Conference Organizing

- President of the Local Organizing Committee for the 2007 Melbourne IBRO World Congress of Neuroscience (and President of the Melbourne consortium bid for the Congress).
- Mai, Saper and Paxinos organized the International Conference on the Structural Basis for Understanding Human Brain Function and Dysfunction; Roma 5-10 Oct 2002.
- He was a founding member of the international committee that organizes the International Human Brain Mapping Conferences.

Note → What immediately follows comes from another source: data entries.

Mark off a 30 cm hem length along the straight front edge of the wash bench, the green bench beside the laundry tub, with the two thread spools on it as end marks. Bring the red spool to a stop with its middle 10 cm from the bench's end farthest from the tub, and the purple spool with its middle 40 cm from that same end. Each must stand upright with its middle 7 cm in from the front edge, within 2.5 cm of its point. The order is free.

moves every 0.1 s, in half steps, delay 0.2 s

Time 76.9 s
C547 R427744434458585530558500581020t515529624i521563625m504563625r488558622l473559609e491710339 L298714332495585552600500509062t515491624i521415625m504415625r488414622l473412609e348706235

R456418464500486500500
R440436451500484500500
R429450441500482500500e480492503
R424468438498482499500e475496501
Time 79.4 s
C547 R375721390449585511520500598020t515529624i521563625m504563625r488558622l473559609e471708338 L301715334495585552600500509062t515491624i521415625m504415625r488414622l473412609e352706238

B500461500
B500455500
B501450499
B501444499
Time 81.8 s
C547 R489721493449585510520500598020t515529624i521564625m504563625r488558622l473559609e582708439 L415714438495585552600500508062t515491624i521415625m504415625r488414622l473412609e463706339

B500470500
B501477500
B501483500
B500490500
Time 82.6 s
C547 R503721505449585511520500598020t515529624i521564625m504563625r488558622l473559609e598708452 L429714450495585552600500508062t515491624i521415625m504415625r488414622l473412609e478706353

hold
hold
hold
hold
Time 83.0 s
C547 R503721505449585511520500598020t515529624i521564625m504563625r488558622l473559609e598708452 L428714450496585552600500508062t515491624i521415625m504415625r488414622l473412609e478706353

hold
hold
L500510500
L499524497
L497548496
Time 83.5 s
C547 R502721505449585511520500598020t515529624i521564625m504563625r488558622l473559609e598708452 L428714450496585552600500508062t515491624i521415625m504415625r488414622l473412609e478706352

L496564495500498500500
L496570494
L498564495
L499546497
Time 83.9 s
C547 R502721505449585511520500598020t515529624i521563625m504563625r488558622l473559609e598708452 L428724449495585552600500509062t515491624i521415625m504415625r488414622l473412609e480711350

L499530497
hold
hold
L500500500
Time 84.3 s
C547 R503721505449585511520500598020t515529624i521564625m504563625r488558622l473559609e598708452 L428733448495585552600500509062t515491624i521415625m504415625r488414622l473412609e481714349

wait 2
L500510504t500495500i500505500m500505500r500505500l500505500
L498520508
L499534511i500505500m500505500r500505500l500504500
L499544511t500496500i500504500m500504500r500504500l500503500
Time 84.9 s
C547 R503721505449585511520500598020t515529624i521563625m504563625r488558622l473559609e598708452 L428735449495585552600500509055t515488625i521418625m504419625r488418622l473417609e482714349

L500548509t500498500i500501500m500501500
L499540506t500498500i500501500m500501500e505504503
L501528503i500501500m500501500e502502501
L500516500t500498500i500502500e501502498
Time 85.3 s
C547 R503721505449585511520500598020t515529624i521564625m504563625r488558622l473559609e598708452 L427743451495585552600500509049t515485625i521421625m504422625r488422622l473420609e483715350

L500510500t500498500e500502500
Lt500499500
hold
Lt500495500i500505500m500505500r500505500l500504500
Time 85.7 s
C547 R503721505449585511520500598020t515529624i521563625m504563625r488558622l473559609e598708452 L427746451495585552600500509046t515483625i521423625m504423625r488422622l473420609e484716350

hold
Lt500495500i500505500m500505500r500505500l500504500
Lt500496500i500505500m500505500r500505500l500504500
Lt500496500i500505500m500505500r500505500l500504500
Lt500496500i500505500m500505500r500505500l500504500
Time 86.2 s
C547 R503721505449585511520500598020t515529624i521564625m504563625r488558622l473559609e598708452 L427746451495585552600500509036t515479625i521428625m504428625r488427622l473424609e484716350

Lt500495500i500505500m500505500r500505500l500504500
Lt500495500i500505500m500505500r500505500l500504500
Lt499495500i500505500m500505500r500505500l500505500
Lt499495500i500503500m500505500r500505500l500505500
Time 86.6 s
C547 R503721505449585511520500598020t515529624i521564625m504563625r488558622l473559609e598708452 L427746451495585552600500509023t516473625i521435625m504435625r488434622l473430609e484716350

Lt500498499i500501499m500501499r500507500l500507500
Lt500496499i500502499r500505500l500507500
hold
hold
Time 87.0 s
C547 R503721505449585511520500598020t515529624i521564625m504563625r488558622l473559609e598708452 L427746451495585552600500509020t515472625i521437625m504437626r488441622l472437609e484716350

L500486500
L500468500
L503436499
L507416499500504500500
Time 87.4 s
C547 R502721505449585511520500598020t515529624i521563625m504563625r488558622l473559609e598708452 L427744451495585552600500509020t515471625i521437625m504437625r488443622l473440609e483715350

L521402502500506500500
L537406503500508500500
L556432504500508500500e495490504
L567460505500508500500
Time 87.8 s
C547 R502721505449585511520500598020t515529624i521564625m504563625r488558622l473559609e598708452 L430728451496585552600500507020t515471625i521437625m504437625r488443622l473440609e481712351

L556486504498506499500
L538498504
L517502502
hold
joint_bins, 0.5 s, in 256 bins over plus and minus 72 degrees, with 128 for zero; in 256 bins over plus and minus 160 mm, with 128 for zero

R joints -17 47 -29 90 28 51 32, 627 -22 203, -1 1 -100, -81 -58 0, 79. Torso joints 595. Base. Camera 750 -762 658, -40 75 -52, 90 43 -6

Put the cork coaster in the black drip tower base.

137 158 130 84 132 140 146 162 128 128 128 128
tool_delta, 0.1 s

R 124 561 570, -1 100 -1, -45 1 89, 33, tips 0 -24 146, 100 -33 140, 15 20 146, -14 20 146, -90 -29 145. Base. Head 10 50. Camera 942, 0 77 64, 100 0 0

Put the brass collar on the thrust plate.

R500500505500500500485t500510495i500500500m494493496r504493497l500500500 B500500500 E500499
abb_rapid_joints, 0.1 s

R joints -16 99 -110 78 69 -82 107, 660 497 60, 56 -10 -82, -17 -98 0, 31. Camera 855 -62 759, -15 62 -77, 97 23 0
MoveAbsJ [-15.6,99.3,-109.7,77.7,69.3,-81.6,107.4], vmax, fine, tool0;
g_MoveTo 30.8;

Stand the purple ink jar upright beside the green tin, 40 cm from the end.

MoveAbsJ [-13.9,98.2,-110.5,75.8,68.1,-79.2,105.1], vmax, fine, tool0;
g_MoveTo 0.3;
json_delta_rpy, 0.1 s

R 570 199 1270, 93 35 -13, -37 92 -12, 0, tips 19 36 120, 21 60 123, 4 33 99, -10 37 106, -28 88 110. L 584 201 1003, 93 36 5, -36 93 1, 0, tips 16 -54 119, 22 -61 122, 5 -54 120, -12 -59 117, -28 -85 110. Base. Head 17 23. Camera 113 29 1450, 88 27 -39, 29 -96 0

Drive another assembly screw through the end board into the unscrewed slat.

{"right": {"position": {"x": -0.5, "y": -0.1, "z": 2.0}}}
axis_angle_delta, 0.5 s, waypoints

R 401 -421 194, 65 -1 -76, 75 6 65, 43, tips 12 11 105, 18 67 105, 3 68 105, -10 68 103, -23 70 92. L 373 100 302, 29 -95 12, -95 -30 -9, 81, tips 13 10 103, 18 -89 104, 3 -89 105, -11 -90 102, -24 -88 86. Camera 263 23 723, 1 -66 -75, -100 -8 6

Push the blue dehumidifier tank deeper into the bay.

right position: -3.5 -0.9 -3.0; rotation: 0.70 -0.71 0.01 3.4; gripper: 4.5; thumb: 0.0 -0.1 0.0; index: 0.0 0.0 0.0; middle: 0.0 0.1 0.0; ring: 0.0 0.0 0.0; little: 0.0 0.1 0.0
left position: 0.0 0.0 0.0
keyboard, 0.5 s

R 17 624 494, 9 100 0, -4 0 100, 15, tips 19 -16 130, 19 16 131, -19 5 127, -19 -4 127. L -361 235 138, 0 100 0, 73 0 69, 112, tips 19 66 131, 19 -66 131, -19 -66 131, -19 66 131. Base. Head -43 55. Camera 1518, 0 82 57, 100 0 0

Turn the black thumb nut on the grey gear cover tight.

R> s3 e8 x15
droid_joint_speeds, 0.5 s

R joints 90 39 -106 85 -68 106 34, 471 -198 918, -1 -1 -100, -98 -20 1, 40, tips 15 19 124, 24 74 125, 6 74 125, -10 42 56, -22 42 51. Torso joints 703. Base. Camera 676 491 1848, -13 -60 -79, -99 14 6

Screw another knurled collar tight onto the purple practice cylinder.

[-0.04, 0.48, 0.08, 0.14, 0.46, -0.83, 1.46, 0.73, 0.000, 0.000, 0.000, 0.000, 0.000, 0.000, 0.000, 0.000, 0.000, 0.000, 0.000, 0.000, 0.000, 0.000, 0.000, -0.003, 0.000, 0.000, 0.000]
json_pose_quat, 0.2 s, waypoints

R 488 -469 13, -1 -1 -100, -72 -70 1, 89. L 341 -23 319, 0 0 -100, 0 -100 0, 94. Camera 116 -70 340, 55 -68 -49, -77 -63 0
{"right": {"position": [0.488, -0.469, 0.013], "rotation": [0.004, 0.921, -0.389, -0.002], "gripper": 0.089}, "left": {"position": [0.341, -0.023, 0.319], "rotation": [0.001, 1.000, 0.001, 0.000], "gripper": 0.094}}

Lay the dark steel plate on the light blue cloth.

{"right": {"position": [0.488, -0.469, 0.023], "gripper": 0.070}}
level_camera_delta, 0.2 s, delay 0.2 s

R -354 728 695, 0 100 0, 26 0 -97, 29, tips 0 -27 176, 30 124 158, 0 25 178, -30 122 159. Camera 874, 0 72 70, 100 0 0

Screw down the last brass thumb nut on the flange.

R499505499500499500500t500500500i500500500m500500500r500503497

==Contribution to teaching==
He wrote the textbook The Brain: an Introduction to Functional Neuroanatomy (2010) which is used in the Australian and New Zealand Brain Bee Challenge and has contributed to Australia’s dominance in the International Brain Bee Challenge competition. He taught psychology for 27 years and served on the Academic Board and Council of UNSW. He is currently supervising two postdoctoral fellows and a PhD student.

==Professional service==
- President of the Australasian Neuroscience Society (ANS; 2004–5).
- President, World Congress of Neuroscience (2004–07).
- Chairperson, IBRO World Congress & Regional Meetings Committee (2007–11).

==Community service==
- Founder and President of the Light Rail Association (1989–2000)
- Founder and former Secretary of the Migrants' Rights Committee
- Candidate for the Australian Cyclists Party
- Founder of the Living Junction Facebook Community, the Coastal Walk Group and the Randwick Environmental Group.

==Honours and awards==
- 1968 The Warner Brown Memorial Prize, University of California at Berkeley
- 1992 The Walter Burfitt Prize, Royal Society of NSW
- 1994 DSc, The University of New South Wales
- 1997 The Award for Excellence in Publishing in Medical Science, Assoc American Publishers
- 1999 Disk of Sacred Truce, International Committee of Olympic Winners; for Community Service
- 1999 The University of New South Wales Alumni Achievement Award
- 1999 The Ramaciotti Medal for Excellence in Biomedical Research
- 1999 FASSA (Fellow of the Academy of Social Sciences in Australia)
- 2001 Scientia Professor, The University of New South Wales (Distinguished Professor)
- 2002 AO (Officer in the General Division of the Order of Australia for service to Neuroscience)
- 2003 Alexander von Humboldt Award (Prize) (Germany) for contributions to neuroscience
- 2004 President, Australian Neuroscience Society
- 2004–7 President, IBRO World Congress of Neuroscience
- 2007 The Distinguished Scientific Contribution Award, The Aus Psychological Society
- 2008 Doctor Honoris Causa, University of Athens
- 2009 NHMRC Australia Fellow
- 2009 FAA (Fellow of the Australian Academy of Science)
- 2011 Honorary President, School of Psychology, City Unity College (Athens)
- 2012 Pioneer in Medicine Award, Society for Brain Mapping and Therapeutics
- 2012 Academy of Athens, elected foreign member
- 2013 Scientia Professor, University of New South Wales
- 2014 Fellow, Royal Society of New South Wales
- 2019 FAHMS (Fellow of the Australian Academy of Health and Medical Sciences)
- 2019 Distinguished Fellow, Royal Society of New South Wales (an award limited to 24 fellows)
- 2020 2020 PROSE Awards Finalist in Biomedicine & Neuroscience, Assoc of American Publishers
- 2021 One of the 63-scientists identified in the study “1821-2021 – Greek Pioneers in Medicine and Biomedical Sciences” by ARISTEiA and The American College of Greece.

==Nina Kondelos Prize==
The Nina Kondelos Prize has been awarded annually since 2007 to a female neuroscientist for making significant contributions to neuroscience research. The award is named after the late sister of Professor George Paxinos and was initially funded by him.